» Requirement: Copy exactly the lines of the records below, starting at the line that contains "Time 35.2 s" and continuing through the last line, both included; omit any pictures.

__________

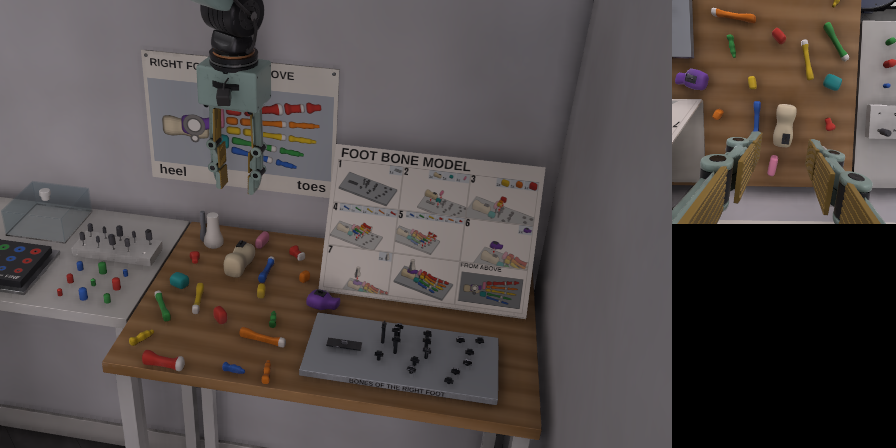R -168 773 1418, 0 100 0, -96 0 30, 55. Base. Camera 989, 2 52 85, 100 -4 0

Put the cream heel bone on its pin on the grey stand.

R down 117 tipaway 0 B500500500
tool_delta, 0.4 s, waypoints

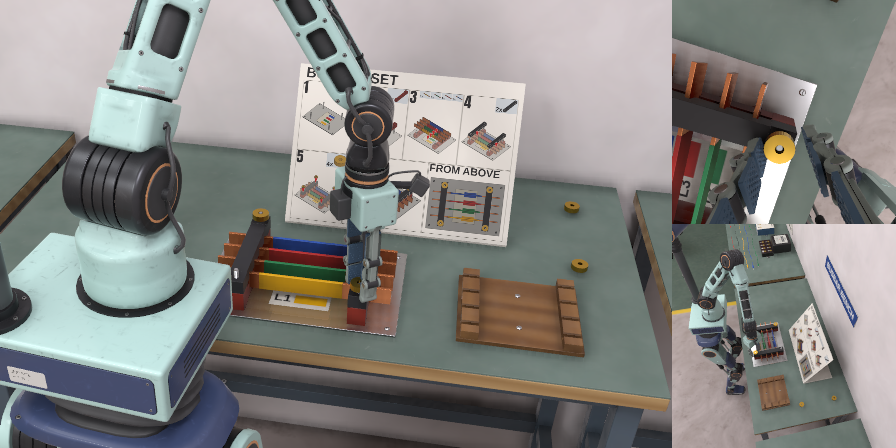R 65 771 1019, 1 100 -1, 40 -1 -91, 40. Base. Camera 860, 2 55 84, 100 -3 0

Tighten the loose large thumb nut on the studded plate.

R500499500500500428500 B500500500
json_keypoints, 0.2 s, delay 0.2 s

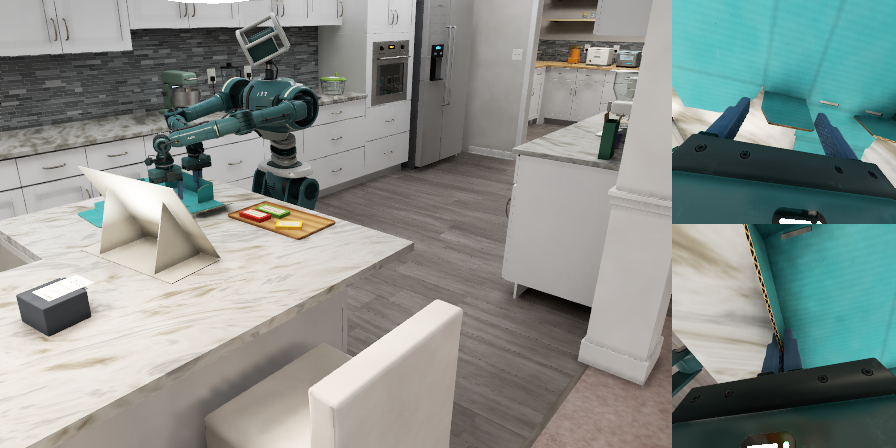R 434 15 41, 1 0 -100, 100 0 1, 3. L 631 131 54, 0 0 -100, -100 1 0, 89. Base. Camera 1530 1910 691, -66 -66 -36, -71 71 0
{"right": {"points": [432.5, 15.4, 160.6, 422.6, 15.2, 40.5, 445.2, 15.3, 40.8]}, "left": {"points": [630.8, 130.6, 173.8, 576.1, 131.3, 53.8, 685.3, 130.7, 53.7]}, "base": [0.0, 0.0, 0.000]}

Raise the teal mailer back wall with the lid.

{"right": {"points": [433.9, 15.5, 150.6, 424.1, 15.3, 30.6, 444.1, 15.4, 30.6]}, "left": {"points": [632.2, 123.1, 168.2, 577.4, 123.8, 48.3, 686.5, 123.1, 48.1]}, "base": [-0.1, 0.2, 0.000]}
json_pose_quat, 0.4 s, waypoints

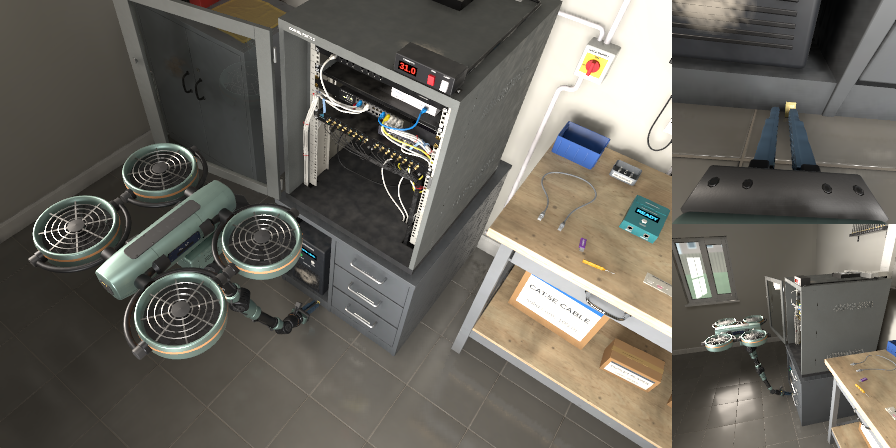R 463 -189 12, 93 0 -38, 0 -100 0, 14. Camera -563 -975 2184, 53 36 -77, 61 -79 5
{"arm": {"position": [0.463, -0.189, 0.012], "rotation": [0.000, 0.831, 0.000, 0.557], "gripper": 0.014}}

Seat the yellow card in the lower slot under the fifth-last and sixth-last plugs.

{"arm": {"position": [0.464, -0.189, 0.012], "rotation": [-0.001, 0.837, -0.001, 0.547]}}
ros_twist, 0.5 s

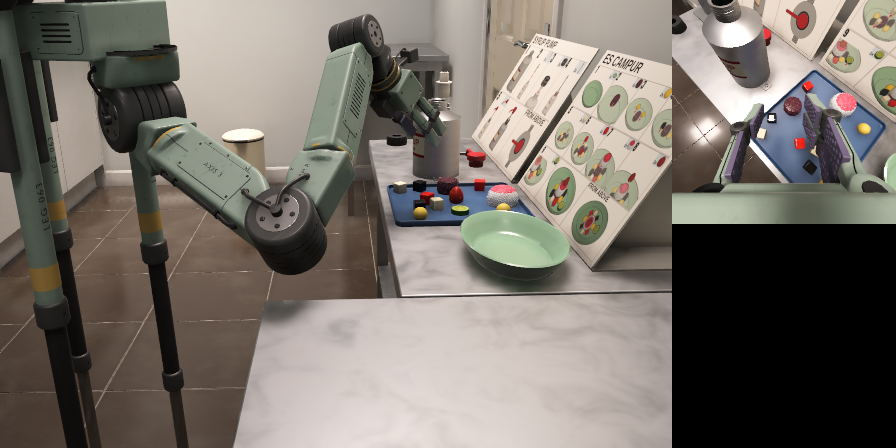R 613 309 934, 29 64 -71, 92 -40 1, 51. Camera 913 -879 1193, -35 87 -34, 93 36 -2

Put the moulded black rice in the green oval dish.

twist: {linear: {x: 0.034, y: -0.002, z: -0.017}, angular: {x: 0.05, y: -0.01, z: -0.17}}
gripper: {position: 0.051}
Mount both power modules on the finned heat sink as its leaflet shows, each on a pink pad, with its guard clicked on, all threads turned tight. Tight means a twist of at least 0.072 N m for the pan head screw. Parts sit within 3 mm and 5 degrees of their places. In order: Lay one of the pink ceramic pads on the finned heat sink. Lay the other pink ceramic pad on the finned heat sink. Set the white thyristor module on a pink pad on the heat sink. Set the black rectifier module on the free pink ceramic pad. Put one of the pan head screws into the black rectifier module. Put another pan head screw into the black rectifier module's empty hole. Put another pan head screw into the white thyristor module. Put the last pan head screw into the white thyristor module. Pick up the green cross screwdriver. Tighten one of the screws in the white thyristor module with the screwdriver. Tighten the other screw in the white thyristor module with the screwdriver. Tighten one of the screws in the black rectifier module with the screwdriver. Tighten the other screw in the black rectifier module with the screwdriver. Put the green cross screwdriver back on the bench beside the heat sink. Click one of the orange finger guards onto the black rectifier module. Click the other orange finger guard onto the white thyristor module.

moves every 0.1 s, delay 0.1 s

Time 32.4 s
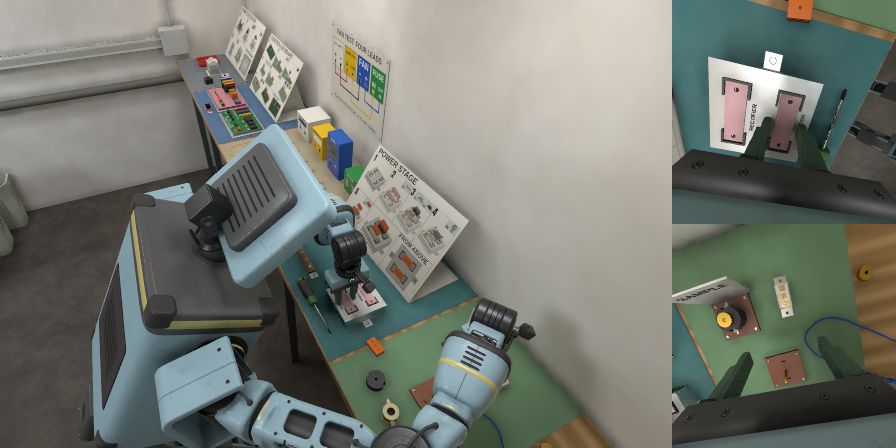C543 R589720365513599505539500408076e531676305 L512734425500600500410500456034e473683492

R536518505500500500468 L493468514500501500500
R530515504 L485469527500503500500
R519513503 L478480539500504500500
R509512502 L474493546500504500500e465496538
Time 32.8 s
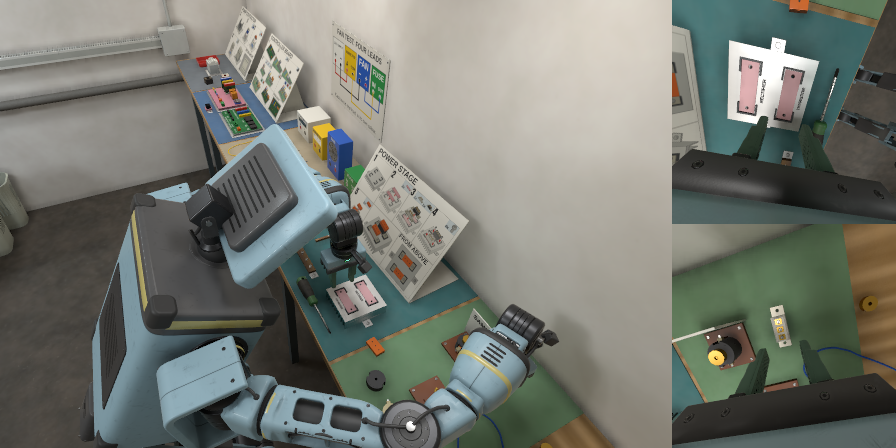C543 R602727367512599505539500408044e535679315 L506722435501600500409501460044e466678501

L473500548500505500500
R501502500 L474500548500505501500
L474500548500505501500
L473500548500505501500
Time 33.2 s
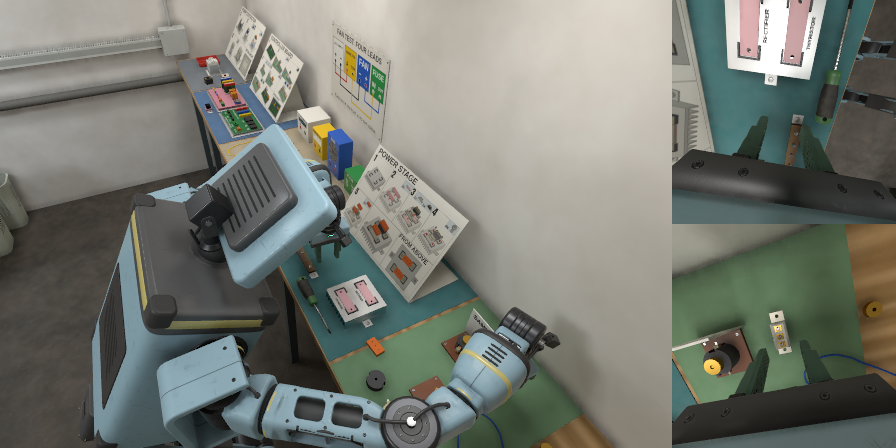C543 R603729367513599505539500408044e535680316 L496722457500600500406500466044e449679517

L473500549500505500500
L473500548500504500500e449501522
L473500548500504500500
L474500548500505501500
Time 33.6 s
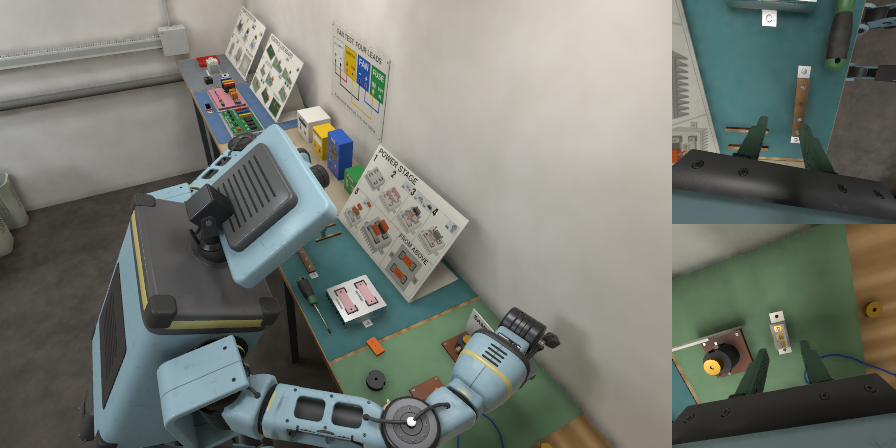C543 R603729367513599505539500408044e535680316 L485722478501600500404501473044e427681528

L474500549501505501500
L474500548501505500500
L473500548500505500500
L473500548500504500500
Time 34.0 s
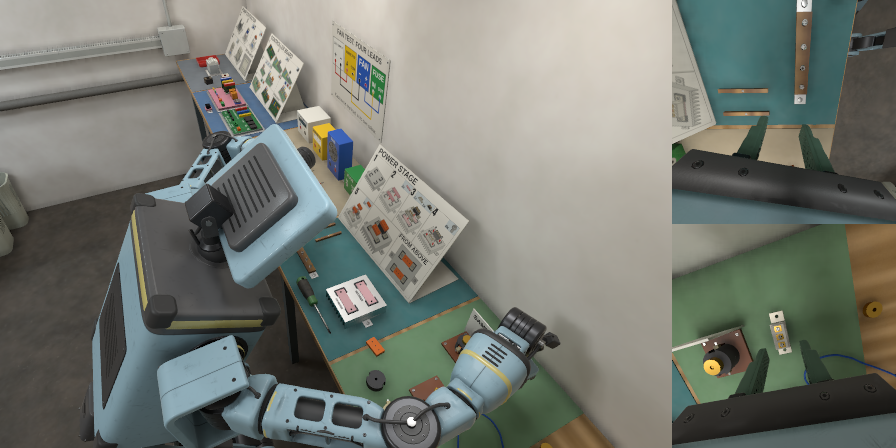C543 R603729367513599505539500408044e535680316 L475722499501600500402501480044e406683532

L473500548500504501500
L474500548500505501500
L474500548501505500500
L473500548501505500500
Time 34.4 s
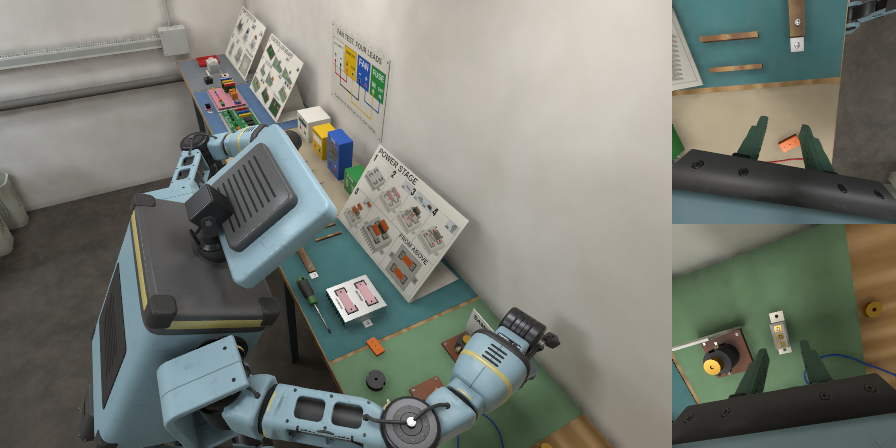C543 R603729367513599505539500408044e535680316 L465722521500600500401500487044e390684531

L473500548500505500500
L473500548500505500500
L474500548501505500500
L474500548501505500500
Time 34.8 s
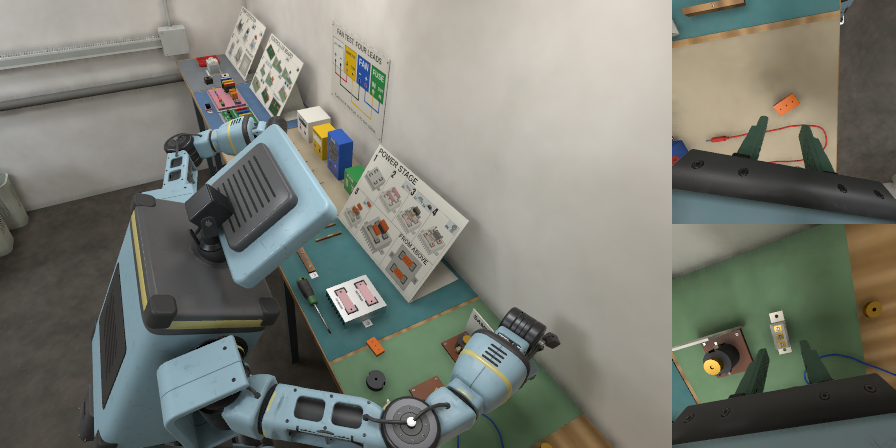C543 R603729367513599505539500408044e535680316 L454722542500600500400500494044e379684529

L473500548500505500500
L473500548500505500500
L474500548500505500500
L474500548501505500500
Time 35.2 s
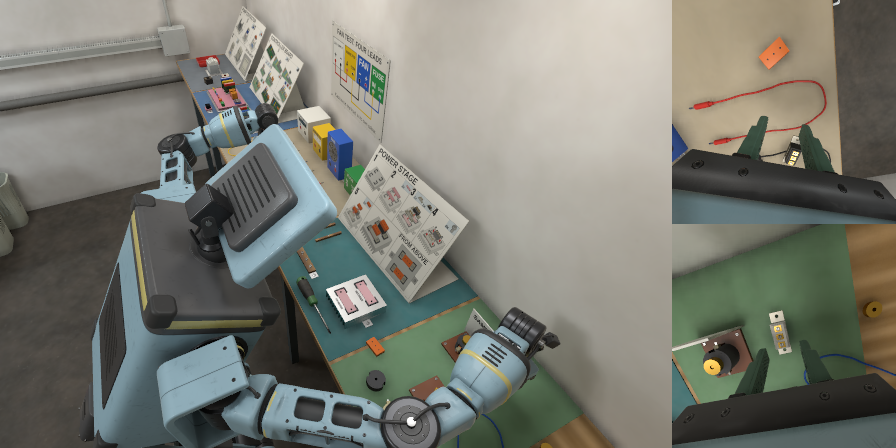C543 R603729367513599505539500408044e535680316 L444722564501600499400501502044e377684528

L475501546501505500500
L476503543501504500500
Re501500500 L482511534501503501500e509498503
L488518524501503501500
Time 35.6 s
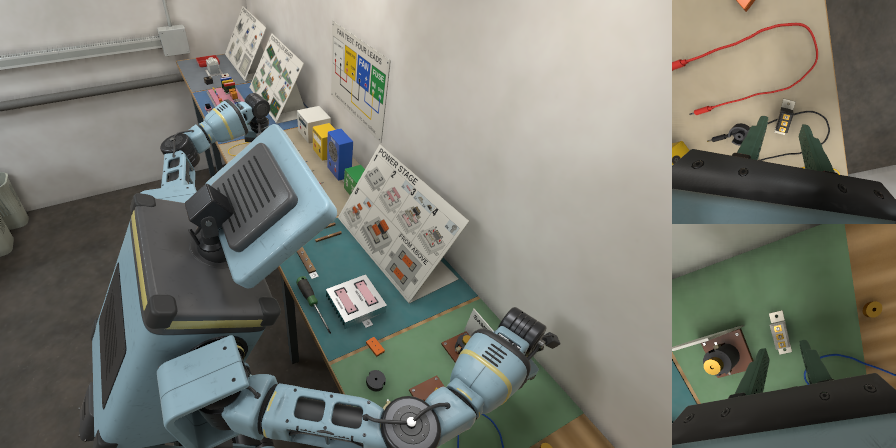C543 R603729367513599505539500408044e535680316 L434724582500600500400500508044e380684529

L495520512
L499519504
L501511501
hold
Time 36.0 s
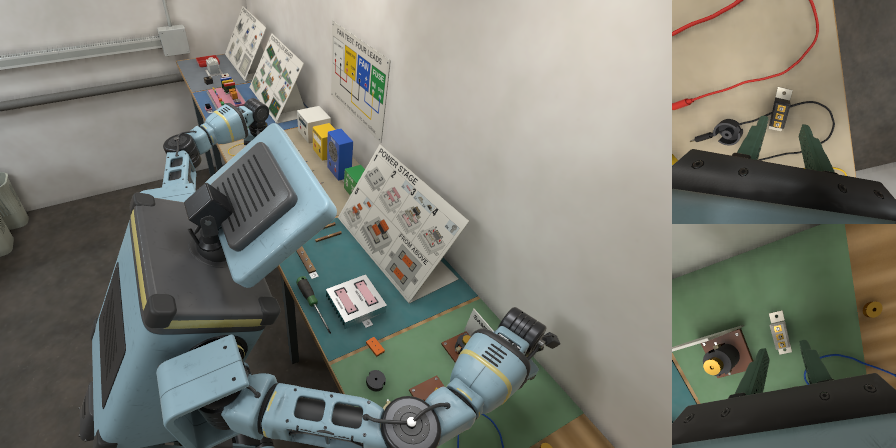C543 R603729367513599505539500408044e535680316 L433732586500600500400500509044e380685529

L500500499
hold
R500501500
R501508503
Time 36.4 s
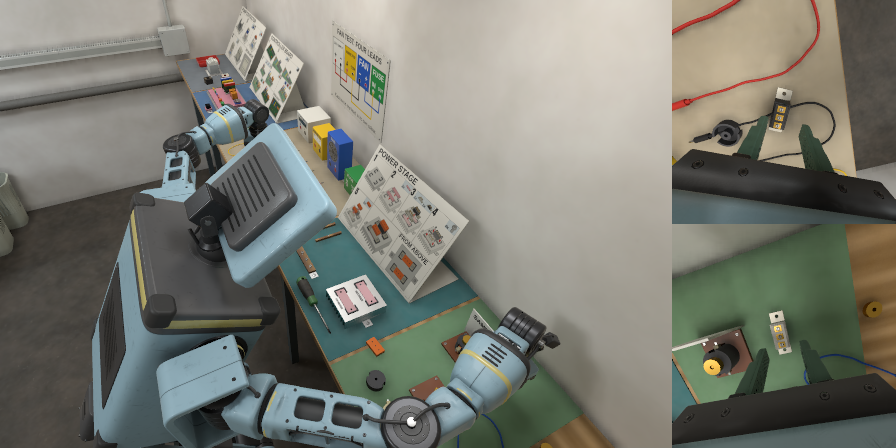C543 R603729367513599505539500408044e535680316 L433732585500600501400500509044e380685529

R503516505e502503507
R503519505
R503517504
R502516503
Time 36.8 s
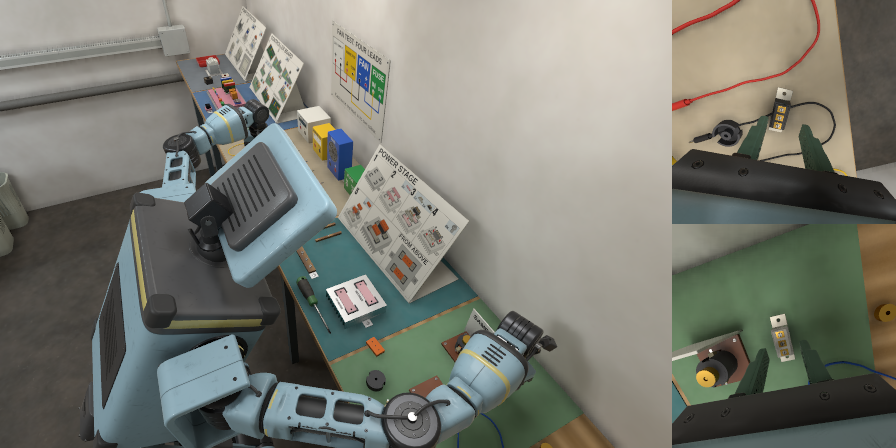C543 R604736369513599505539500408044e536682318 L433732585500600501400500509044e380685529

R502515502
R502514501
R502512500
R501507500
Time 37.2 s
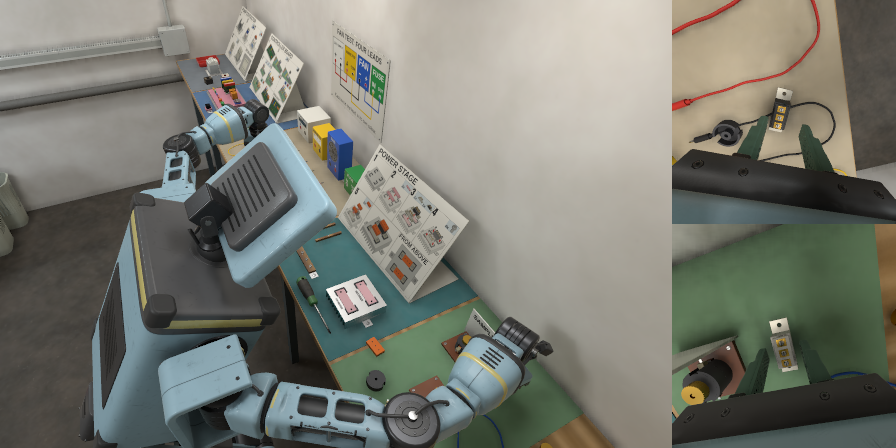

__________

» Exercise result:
Time 35.2 s
C543 R603729367513599505539500408044e535680316 L444722564501600499400501502044e377684528

L475501546501505500500
L476503543501504500500
Re501500500 L482511534501503501500e509498503
L488518524501503501500
Time 35.6 s
C543 R603729367513599505539500408044e535680316 L434724582500600500400500508044e380684529

L495520512
L499519504
L501511501
hold
Time 36.0 s
C543 R603729367513599505539500408044e535680316 L433732586500600500400500509044e380685529

L500500499
hold
R500501500
R501508503
Time 36.4 s
C543 R603729367513599505539500408044e535680316 L433732585500600501400500509044e380685529

R503516505e502503507
R503519505
R503517504
R502516503
Time 36.8 s
C543 R604736369513599505539500408044e536682318 L433732585500600501400500509044e380685529

R502515502
R502514501
R502512500
R501507500
Time 37.2 s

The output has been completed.